ATO crackdown on DIY super funds
THE taxman is getting tough on self-run super funds and knowing the rules is the only way to avoid getting burned.
THE Australian Taxation Office has launched a blitz on unlawful self-managed superannuation funds, with almost 100 funds shut down last year.
According to the latest ATO data, it made 99 self-managed funds non-compliant in 2009, compared with 24 the previous year and only five in 2007.
After a self-managed super fund is banned, the market value of assets can be taxed at up to 45 per cent, leaving members with little more than half their savings.
The rise in penalty activity is a result of a tougher line by the ATO, rather than a rise in dodgy DIY funds, says superannuation lawyer Bryce Figot of law firm DBA.
When a fund is tagged as non-compliant it loses its discounted tax benefits, is slugged with penalty interest charges and is hit with the highest marginal rate, going back many years in some cases to the first breach of the laws.
Mr Figot says the most common reason a DIY fund is shut down is because of loans to a member of the fund or a related person.
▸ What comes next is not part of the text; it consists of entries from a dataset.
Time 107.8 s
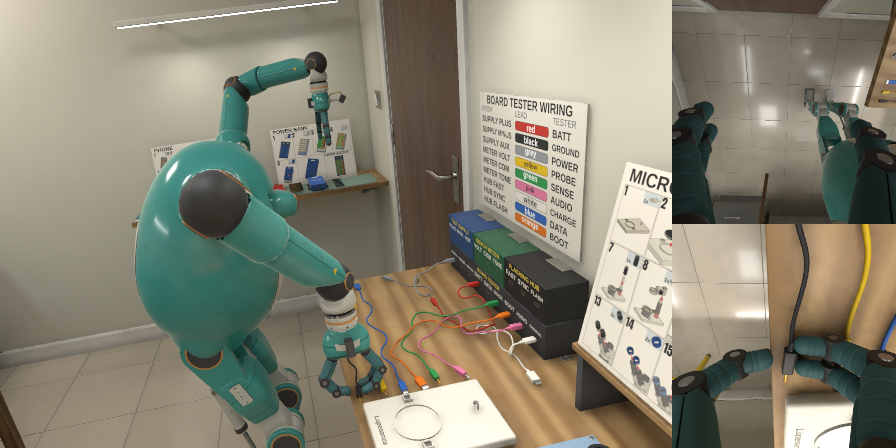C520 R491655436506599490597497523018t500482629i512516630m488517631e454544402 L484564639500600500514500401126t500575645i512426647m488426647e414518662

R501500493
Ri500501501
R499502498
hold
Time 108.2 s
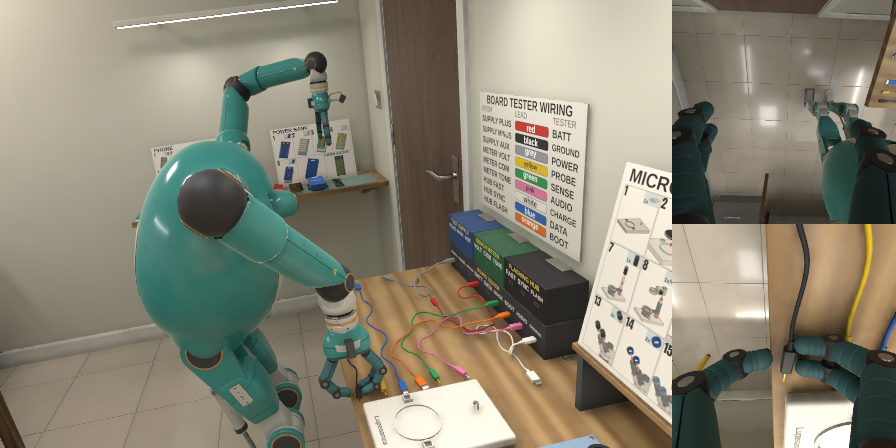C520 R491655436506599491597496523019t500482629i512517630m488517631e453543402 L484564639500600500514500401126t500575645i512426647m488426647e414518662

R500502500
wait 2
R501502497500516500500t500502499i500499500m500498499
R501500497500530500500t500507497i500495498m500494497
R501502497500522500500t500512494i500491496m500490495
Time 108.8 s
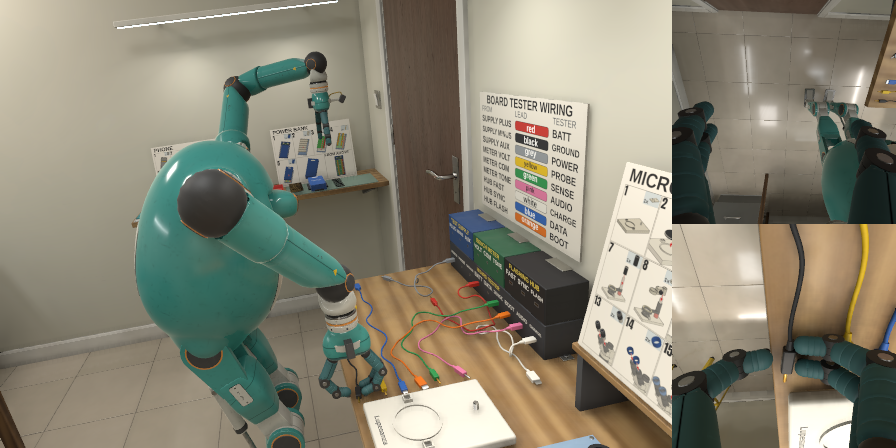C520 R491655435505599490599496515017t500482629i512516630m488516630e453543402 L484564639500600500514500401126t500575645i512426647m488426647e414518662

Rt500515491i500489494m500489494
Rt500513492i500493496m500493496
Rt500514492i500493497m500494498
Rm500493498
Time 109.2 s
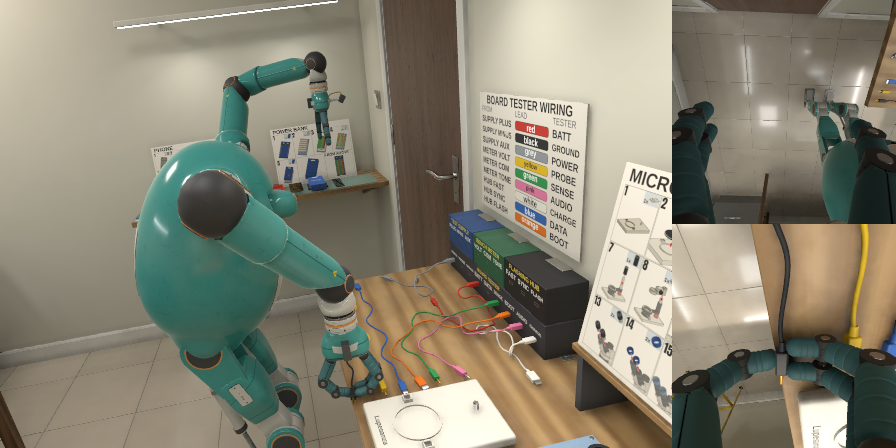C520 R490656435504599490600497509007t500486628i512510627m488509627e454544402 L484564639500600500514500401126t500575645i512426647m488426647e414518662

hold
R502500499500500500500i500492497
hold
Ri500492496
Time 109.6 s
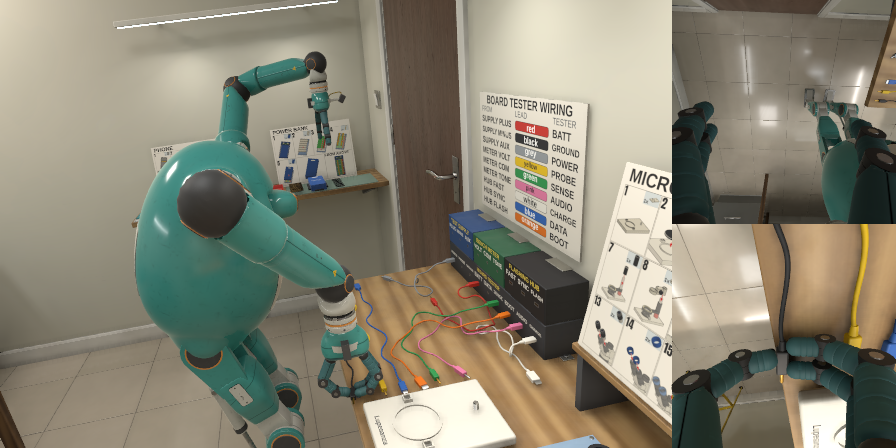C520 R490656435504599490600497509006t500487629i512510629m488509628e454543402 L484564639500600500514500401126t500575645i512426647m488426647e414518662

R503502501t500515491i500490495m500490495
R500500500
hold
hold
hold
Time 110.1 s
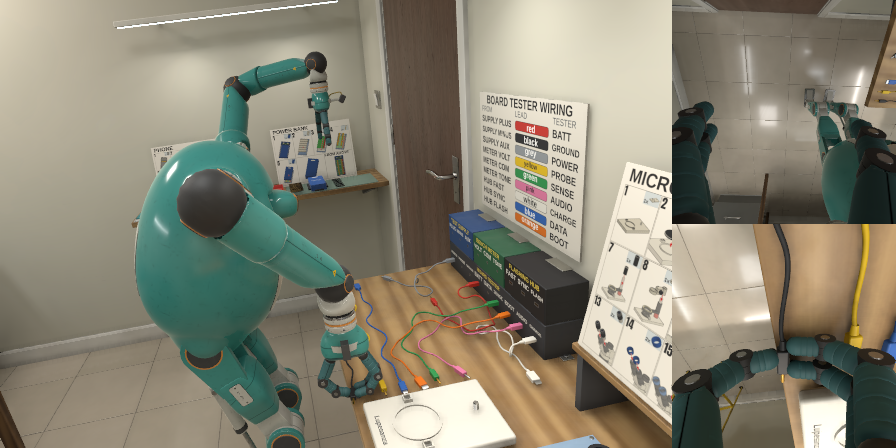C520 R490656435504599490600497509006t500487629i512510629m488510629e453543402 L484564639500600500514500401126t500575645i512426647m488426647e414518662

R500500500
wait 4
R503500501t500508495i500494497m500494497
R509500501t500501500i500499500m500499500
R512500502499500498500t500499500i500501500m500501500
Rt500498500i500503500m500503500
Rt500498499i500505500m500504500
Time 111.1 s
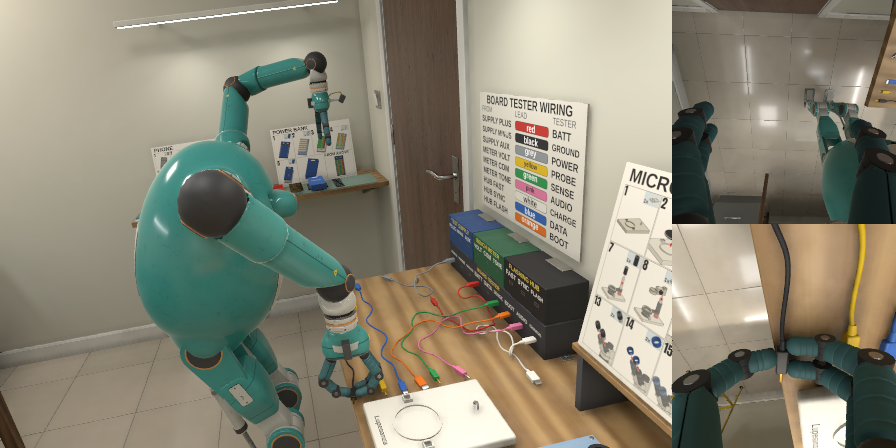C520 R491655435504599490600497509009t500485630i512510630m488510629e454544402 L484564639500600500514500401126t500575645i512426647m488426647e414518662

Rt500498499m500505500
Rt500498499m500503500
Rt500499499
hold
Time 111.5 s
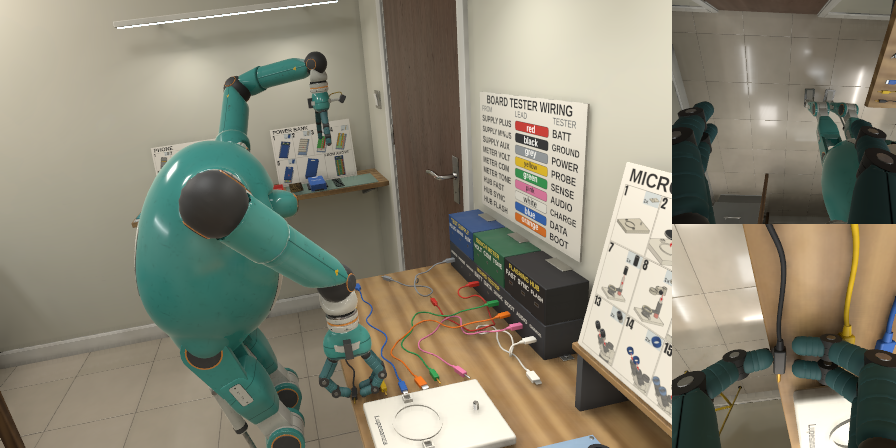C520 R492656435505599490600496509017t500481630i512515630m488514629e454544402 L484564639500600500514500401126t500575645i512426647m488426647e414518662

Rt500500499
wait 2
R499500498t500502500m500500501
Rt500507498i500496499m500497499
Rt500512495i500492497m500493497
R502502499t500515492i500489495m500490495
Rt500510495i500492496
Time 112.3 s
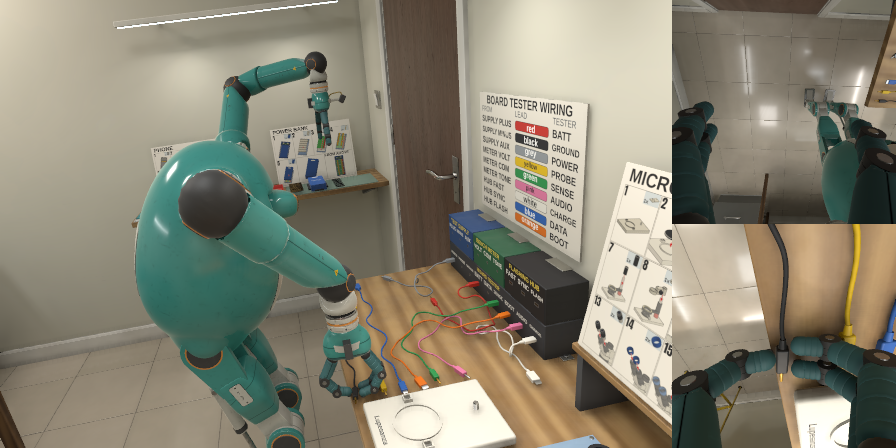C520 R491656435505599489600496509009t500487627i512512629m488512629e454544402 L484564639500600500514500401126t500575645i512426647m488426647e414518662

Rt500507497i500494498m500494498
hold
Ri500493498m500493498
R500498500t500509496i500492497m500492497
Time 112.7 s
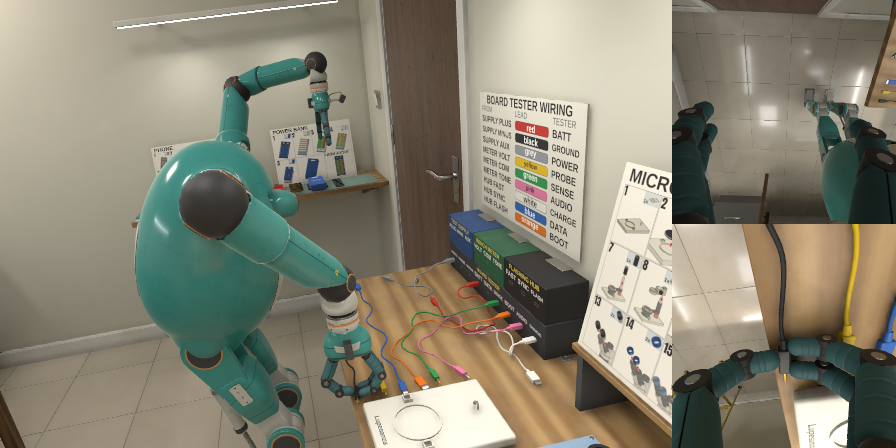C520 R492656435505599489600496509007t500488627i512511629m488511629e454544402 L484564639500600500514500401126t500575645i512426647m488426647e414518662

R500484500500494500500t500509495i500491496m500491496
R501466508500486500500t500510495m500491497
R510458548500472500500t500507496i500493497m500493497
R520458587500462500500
"Often mum and dad might have a small super fund and their business might be in trouble, so they decide to strip money out of the fund for use in the business,'' Mr Figot says.
"The auditor then accounts for the money as a loan to a related party and a contravention report has to be lodged with the ATO.''
Self-managed super fund industry group SPAA says the Australian Tax Office last year switched its role from education to enforcement.
"There's no doubt it has changed its focus to a more rigorous process of regulation,'' SPAA chief executive Andrea Slattery says.
"Last year the majority of the non-compliant funds involved loans to members, particularly where the trustees were either unwilling or unable to rectify or pay back the money.''
About 9000 self-managed funds were tagged by auditors last year. The 99 shutdowns represented less than 1 per cent, Ms Slattery says.
ATO data shows there are 411,000 self-managed super funds in Australia, holding almost $370 billion in assets.